Если говорить о политике США в мюнхенский период, то нельзя не сказать о Джозефе Кеннеди — человеке, который поддерживал курс на «умиротворение» агрессора не менее энергично, чем Невилл Чемберлен или Эдуард Даладье. Давний знакомый Рузвельта, Кеннеди был не только миллионером, но и заметным политиком. В 1934 году он занял пост председателя комиссии по реформе банковского дела, несмотря на то что его крупные спекуляции на бирже и с земельными участками уже привлекали внимание соответствующих комиссий конгресса. Свою деловую карьеру Джозеф Кеннеди начал как директор верфи, принадлежащей стальной монополии «Бетлехэм стил» и поставлявшей военные суда для флота. Женатый на дочери мэра Бостона, Кеннеди в 1932 году стал активным участником сбора средств в поддержку кандидата на пост президента от демократической партии Рузвельта (Кеннеди ассигновал сначала 25, затем 50 тысяч долларов и сам собрал на Уолл-стрит еще 100 тысяч).

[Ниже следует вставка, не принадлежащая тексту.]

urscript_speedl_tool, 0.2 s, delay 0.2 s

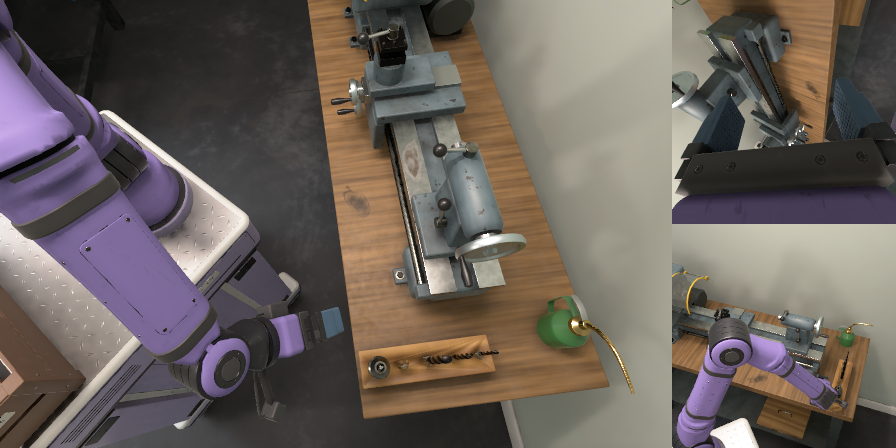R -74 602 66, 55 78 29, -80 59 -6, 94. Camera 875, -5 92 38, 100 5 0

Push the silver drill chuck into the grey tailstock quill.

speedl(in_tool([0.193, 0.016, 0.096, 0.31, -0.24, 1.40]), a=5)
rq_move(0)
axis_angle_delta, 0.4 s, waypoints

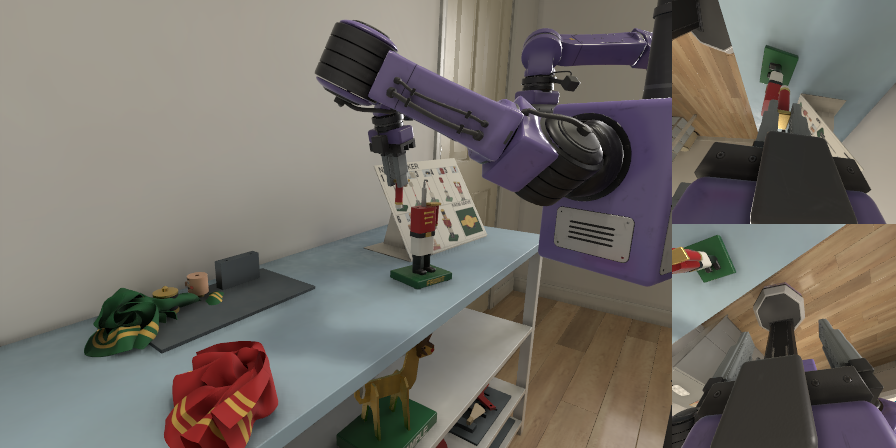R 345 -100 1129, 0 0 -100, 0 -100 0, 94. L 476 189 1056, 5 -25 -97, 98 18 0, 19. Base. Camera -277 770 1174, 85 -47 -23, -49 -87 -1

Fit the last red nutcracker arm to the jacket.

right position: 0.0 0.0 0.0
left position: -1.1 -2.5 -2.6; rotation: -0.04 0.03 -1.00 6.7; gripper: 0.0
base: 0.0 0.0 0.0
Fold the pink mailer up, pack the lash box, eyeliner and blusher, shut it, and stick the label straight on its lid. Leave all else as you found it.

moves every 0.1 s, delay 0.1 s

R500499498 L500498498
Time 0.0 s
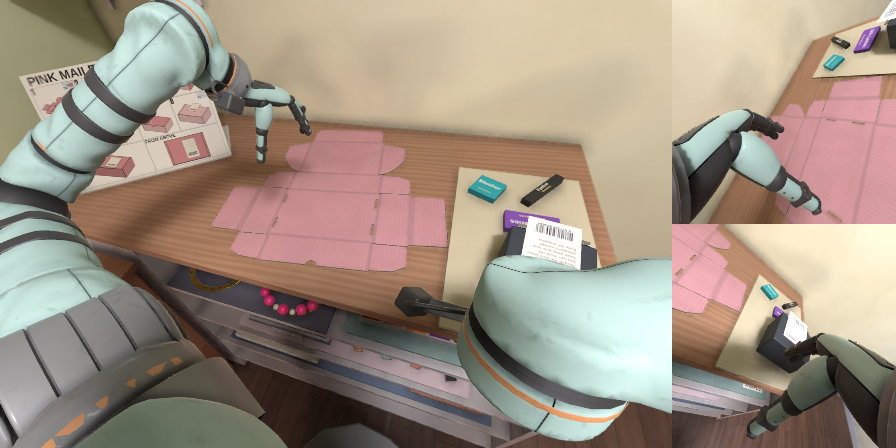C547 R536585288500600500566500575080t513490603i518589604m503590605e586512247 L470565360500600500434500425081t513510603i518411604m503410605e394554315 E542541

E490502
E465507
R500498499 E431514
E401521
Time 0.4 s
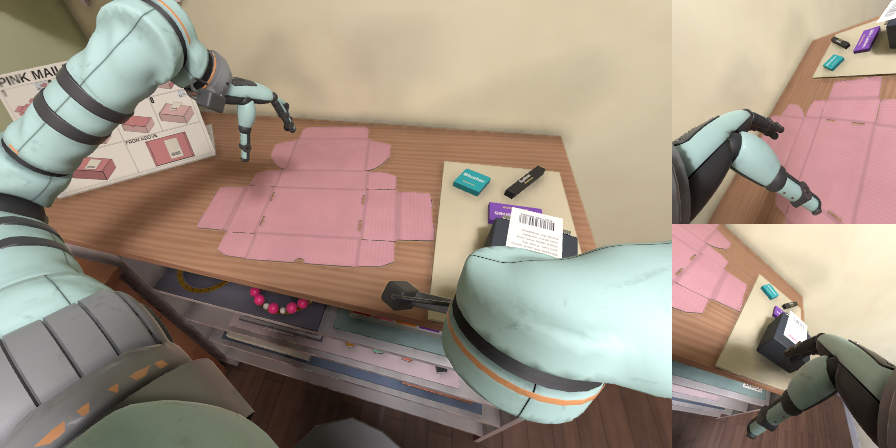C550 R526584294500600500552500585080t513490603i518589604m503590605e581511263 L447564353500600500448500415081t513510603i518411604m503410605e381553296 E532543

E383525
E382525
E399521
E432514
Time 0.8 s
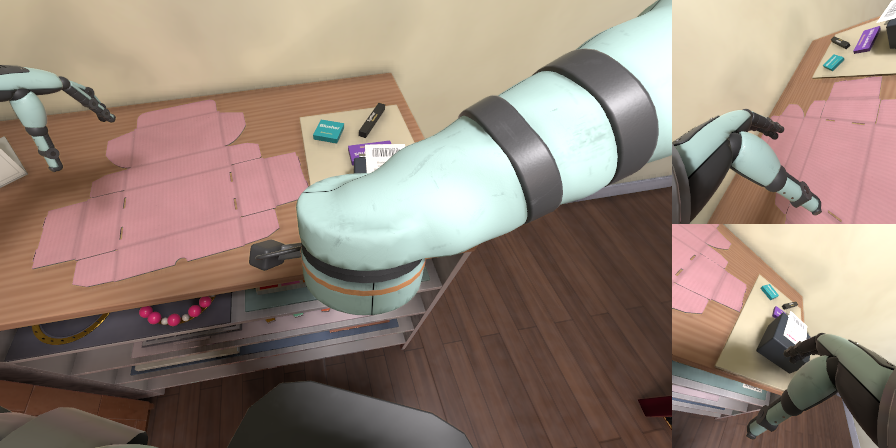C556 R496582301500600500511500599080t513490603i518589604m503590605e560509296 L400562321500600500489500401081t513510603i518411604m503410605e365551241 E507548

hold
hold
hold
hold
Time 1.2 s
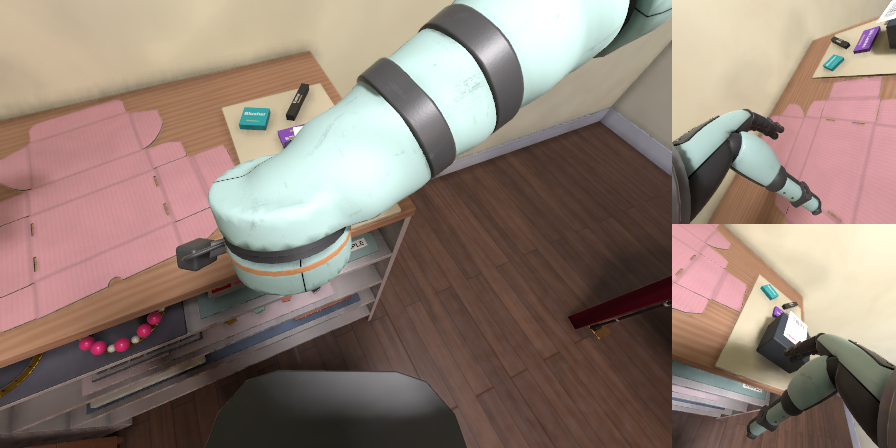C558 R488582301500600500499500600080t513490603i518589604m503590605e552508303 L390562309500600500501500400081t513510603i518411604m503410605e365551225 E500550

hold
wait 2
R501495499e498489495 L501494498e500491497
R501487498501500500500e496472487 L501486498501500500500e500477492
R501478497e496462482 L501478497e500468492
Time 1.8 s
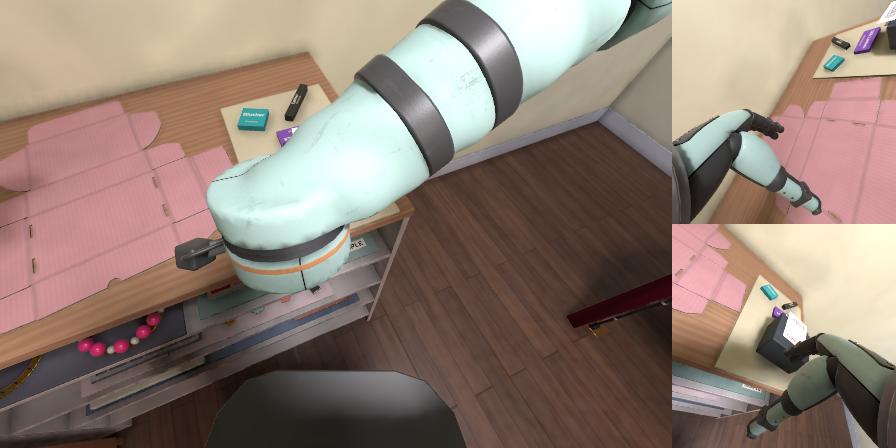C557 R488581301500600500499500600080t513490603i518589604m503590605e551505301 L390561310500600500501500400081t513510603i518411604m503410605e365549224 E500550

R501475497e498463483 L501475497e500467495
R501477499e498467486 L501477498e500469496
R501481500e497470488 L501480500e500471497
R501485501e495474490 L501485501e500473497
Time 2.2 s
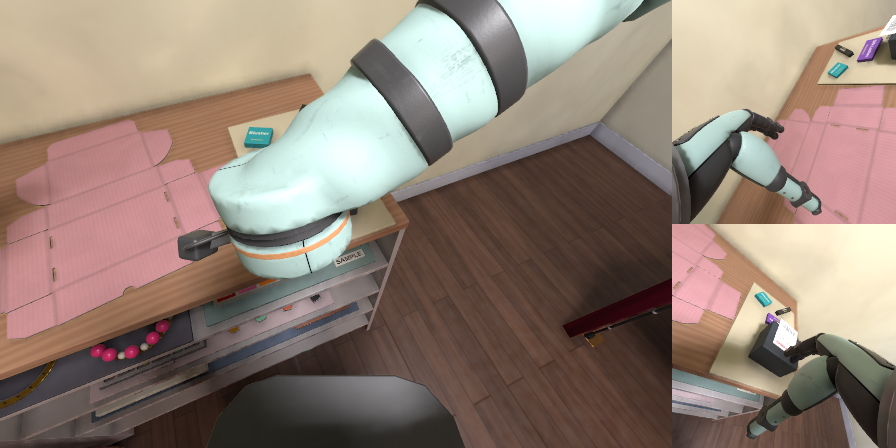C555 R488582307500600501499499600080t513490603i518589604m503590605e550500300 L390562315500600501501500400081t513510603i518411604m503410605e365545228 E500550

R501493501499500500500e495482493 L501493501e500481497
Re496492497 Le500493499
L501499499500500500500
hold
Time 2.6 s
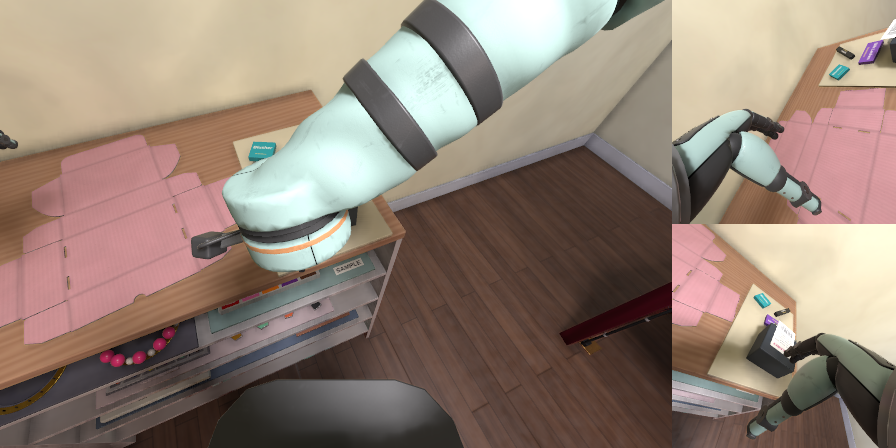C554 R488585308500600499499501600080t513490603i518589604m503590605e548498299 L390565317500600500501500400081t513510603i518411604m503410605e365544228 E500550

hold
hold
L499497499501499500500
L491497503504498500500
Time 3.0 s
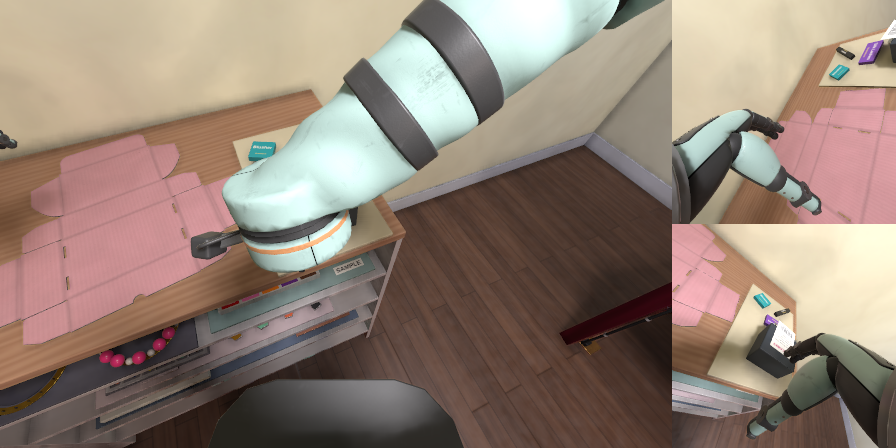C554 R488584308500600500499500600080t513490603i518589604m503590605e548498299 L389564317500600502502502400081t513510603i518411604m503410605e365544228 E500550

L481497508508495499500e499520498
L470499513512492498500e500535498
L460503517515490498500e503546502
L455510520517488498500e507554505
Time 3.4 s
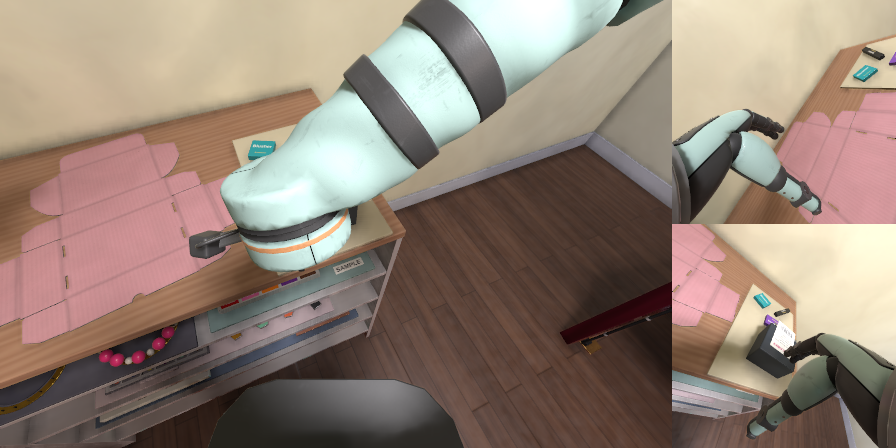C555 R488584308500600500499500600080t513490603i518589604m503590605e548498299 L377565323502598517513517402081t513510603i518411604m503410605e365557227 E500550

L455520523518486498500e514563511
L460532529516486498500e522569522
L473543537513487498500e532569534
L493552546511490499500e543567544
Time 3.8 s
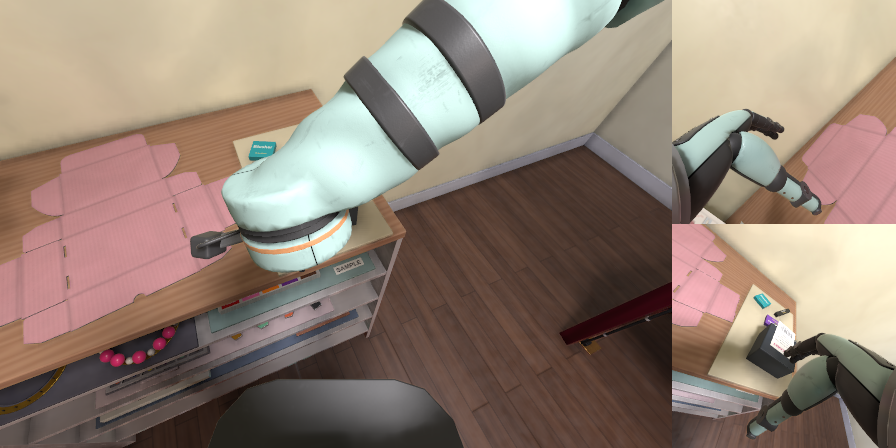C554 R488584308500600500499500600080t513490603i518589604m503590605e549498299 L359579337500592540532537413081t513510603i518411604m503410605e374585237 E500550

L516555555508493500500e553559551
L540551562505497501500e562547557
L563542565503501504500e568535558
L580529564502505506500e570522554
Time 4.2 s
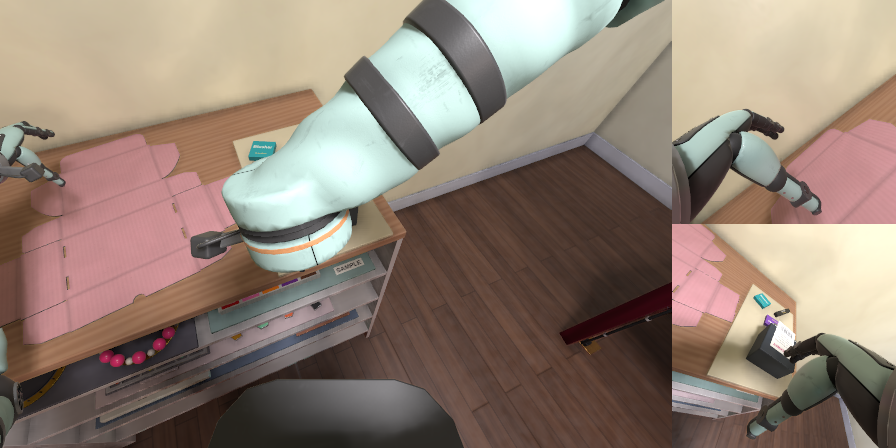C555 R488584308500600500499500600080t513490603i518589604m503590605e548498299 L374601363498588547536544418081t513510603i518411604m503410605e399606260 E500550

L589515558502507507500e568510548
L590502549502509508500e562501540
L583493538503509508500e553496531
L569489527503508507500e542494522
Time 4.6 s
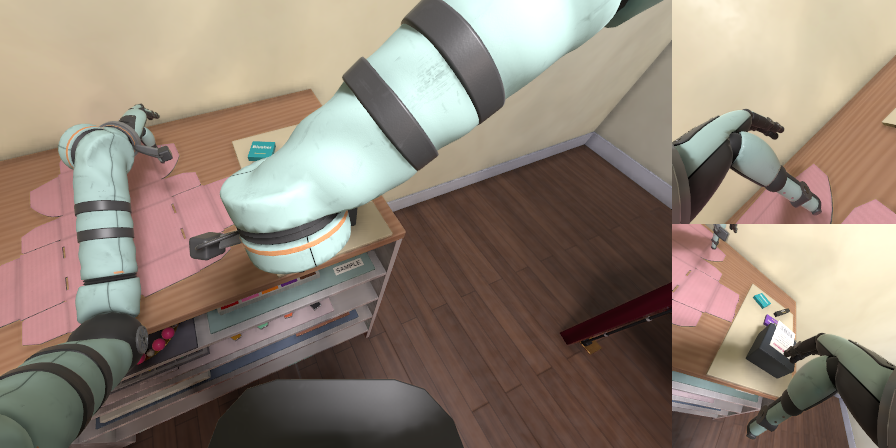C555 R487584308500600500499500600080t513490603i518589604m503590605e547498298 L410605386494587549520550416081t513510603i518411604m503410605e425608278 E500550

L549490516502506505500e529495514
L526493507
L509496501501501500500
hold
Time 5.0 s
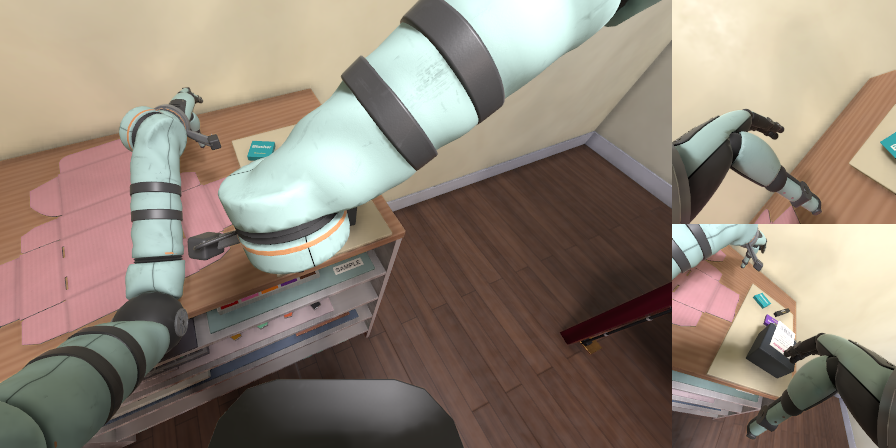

Кеннеди располагал прекрасными связями на Уоллстрит, в том числе с Амадео Джаннини («Бэнк оф Америка») и Оуэном Юнгом — «отцом» планов Дауэса — Юнга. Не менее тесными были его связи с католической церковью — нью-йоркским кардиналом Фрэнсисом Спеллманом и с самим Ватиканом, где поддерживал контакт с кардиналом Пачелли — будущим папой Пием XII, который, посещая США, встречался и с Кеннеди. Джозеф Кеннеди стал ценным кандидатом на дипломатический пост, ибо так обычно использовали миллионеров, оказывавших поддержку президенту. Хотя он придерживался иных взглядов, чем Рузвельт (уже тогда Кеннеди именовал себя изоляционистом), президент доверил ему в 1937 году весьма важный пост в Лондоне и право прямой корреспонденции (минуя госдепартамент).